Human beings are complex with many strands co-existing in one personality. The difference between an average persona and a luminary is that while the former is a cacophony of many discordant notes the latter is a multi-coloured splendour woven into a harmony of diverse colours, contradictions and paradoxes which add up to make a beautiful whole. It is this harmony of love and light that makes Dadaji such a beloved personality. It is this blending of utter detachment from things earthly and the superhuman power of feeling for his fellow-beings that marks him out as a sadhu.
I have known the sensitive artist and social man in him to suffer intensely at being misunderstood by old friends and dear ones and yet the Yogi in him to break all ties to swim away from the shore of human bondage in search of the Infinite.

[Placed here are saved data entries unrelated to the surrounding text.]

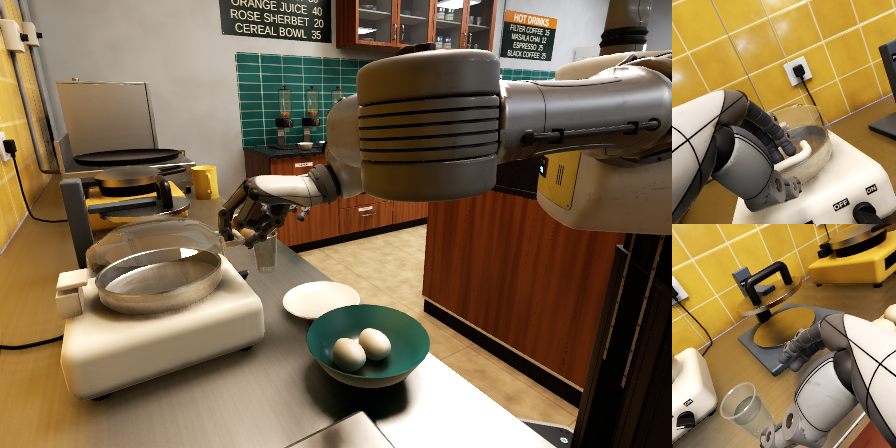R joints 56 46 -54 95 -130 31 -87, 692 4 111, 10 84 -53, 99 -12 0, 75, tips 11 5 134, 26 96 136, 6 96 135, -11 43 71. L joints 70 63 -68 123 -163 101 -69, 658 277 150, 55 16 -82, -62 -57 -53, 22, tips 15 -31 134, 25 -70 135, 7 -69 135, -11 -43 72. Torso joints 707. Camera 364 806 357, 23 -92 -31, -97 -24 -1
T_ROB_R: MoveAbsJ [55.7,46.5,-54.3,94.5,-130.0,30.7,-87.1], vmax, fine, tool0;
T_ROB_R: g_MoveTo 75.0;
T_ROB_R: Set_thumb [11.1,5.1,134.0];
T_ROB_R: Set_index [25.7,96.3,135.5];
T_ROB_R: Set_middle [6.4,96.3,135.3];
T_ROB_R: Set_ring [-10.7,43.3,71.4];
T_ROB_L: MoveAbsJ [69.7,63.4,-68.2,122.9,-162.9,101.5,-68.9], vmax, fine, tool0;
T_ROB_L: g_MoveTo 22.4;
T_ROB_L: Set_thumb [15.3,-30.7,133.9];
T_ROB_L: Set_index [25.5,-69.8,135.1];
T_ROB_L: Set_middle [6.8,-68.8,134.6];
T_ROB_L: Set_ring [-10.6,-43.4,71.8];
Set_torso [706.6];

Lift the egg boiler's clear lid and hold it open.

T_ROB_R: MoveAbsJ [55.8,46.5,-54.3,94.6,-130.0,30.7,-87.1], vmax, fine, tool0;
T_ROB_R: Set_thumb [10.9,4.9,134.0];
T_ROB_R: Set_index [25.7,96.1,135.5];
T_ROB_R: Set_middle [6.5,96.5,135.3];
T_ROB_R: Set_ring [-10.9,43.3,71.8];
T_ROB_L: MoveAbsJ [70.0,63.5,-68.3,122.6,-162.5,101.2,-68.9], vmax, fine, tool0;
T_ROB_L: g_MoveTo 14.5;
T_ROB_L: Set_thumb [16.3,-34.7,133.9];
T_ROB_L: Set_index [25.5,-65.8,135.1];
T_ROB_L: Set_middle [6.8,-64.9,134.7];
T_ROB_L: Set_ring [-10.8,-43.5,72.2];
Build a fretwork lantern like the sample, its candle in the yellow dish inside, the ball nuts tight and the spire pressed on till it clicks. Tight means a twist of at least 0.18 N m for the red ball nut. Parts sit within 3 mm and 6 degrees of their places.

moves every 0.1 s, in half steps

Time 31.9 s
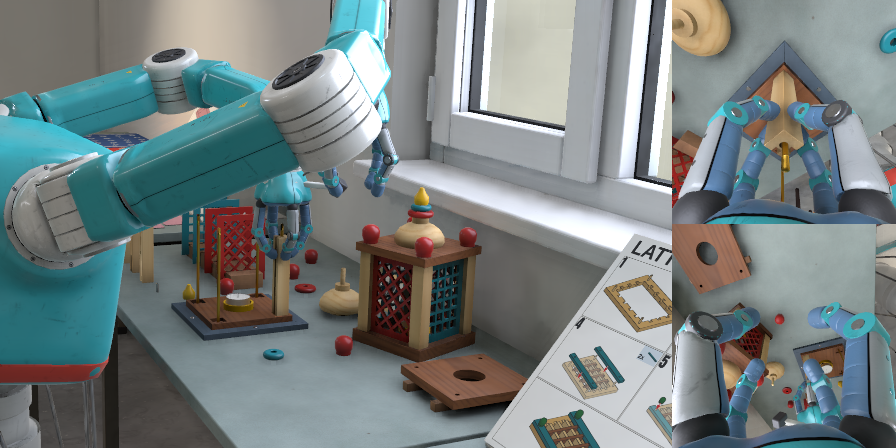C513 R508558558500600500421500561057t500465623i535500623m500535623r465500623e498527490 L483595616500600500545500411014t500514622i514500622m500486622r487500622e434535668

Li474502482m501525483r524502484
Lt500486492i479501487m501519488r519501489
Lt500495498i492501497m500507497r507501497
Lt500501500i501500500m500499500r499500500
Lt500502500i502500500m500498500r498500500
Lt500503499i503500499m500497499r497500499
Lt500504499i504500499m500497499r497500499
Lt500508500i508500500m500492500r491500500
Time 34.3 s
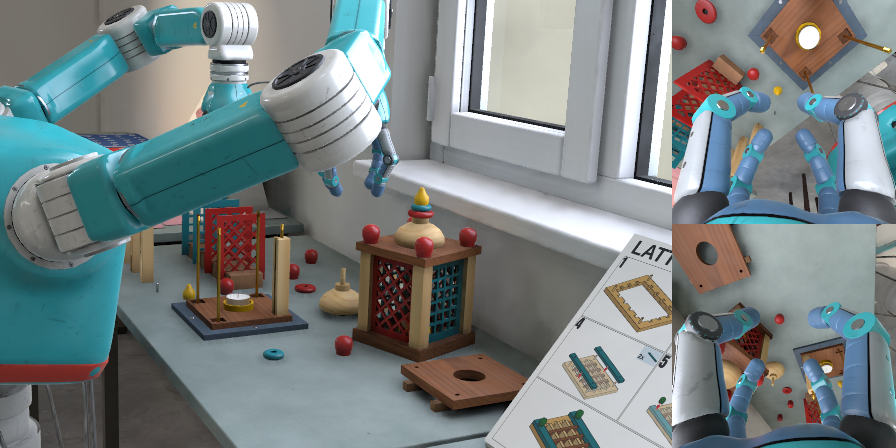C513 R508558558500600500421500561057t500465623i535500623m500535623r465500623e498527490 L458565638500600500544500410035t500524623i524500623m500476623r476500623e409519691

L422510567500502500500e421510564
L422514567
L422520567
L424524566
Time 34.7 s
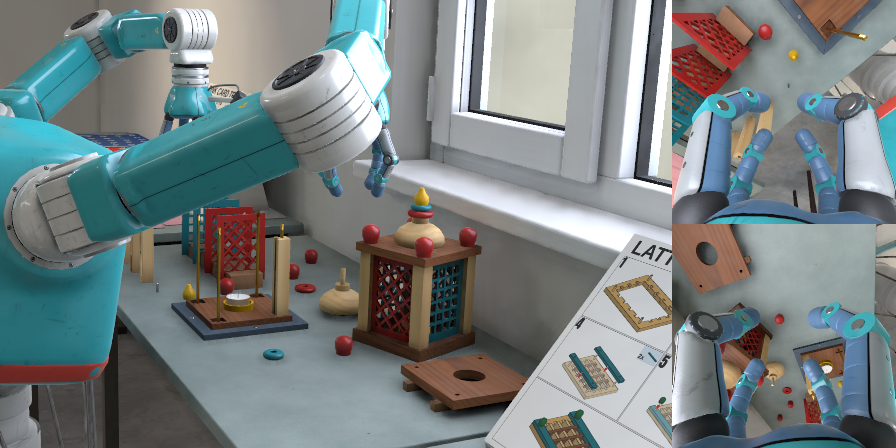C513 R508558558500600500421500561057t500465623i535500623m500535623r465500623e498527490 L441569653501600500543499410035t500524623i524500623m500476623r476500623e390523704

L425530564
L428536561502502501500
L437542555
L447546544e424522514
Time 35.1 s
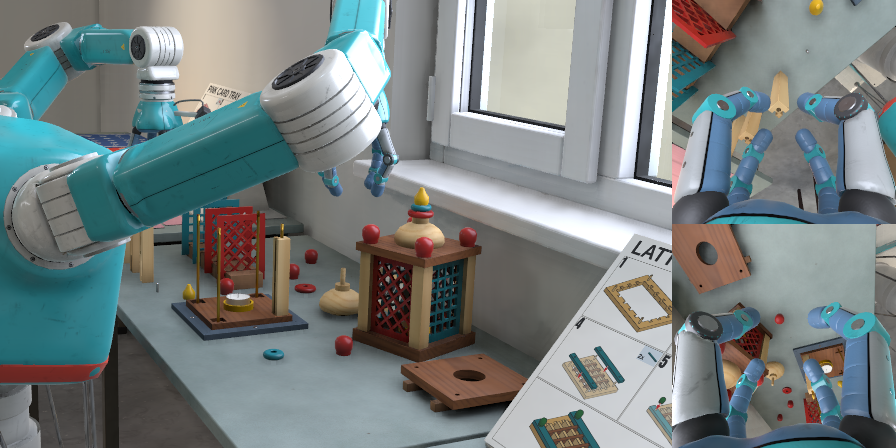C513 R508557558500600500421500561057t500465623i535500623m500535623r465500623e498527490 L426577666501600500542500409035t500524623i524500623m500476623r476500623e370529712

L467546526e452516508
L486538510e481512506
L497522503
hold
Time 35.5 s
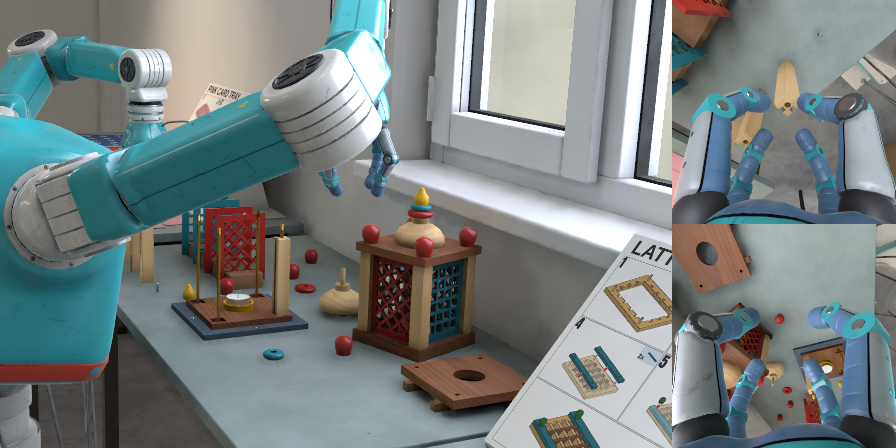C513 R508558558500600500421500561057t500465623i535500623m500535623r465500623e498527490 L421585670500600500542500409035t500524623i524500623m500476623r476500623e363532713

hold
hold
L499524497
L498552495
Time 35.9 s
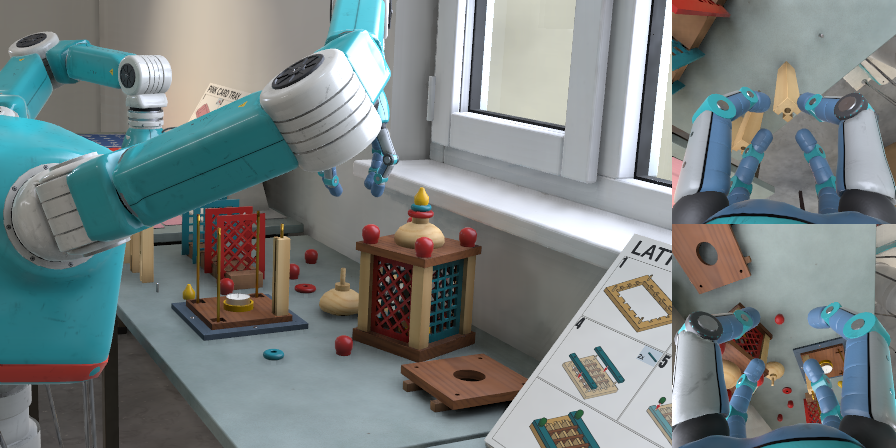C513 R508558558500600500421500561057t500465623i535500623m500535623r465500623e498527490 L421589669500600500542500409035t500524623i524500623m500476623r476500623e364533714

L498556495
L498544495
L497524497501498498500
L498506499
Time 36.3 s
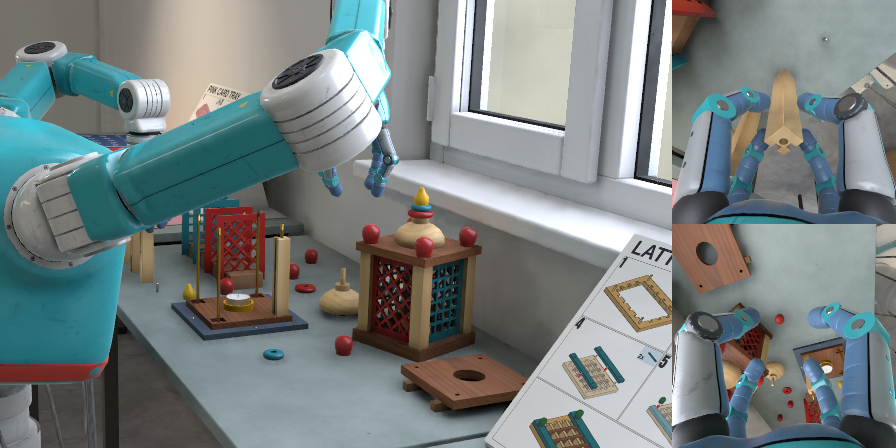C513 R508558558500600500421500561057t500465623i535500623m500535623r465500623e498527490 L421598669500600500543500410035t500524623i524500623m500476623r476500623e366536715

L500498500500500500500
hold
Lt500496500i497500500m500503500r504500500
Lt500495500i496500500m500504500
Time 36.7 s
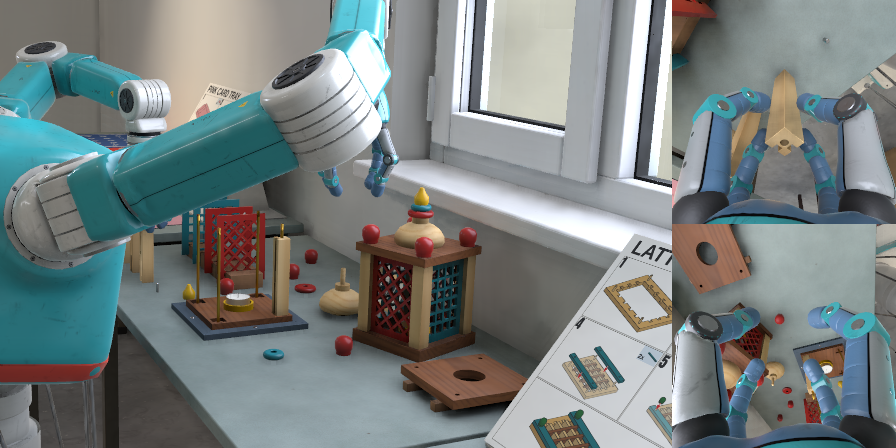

A man really lives only as long as he keeps growing, evolving. When evolution stops he ceases to live – he just exists. Which is why after a time distance comes between him and the others whose pace is slower than his. This is much more relevant in the case of a spiritual aspirant. Dadaji’s central being has always been that of a Yogi. His Gurudev Sri Aurobindo once wrote to him: ‘You are a born Yogi.’ He has the soul of a Yogi that wants nothing but to give itself unconditionally to the Lord; the intellect of a scientist which disowns all blind beliefs and wants to accept nothing on trust or hearsay evidence; the tremendous vitality of an activist which compels him to work ceaselessly and the sensitive nature of an artist that thrills to things of beauty, nobility and sacrifice.
Page-9 But even though it is the Yogi Dilip Kumar that triumphs every time, he has not rejected his soul-stirring music, his literature, poetry and his all-embracing love to become an ascetic. He has used all these gifts his Maker has endowed him with so that he may worship the Lord. All these he converts into a fuel to the fire of his aspiration and thus emerges, an effulgent phenomenon.
What is it that makes a Yogi or an illuminate? Spiritual life is essentially an inner life which is difficult to appraise from the surface. It is not the clothes, the food, the outer detachment, the rituals that really matter. But then I have asked myself how shall one know? I do not talk of the inquisitive mind that questions and does not wait for an answer – that only indulges in window-shopping in the city of knowledge. I have in mind the thirsty heart that needs water and can appease the thirst not by mere information but by drinking at the Fount of Truth.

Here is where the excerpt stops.